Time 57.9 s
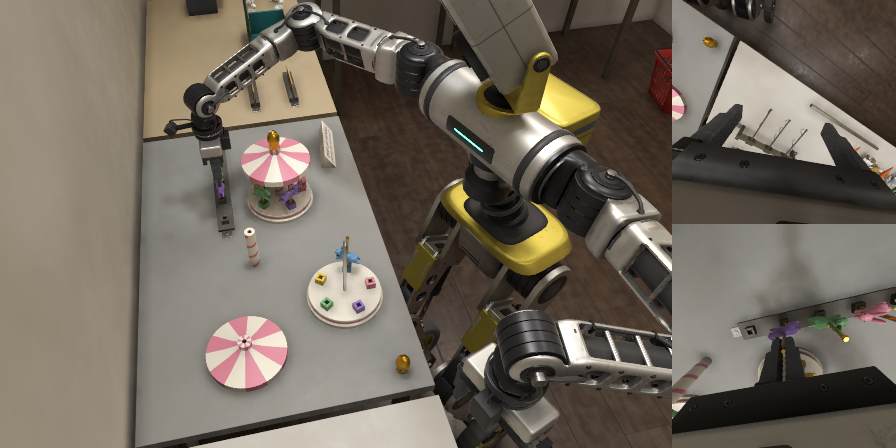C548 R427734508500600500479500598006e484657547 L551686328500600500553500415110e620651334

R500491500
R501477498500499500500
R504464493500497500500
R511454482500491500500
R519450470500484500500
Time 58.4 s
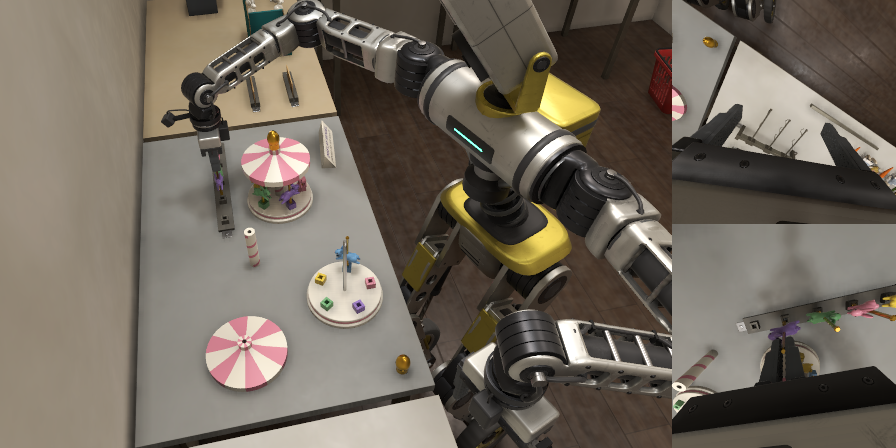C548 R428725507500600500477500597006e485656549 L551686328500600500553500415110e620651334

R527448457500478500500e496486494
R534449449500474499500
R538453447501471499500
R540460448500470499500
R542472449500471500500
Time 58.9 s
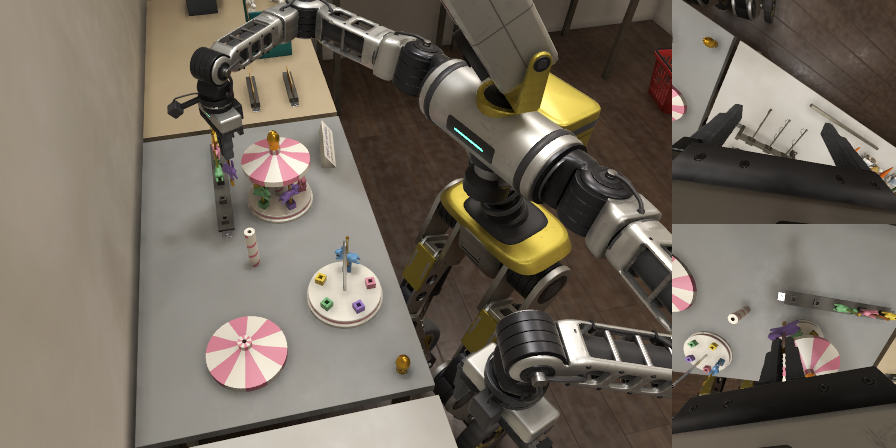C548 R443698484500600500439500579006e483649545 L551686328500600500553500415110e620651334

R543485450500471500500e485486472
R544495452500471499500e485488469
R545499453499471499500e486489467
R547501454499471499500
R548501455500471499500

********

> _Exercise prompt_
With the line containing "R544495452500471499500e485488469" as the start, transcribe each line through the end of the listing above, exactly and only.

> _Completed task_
R544495452500471499500e485488469
R545499453499471499500e486489467
R547501454499471499500
R548501455500471499500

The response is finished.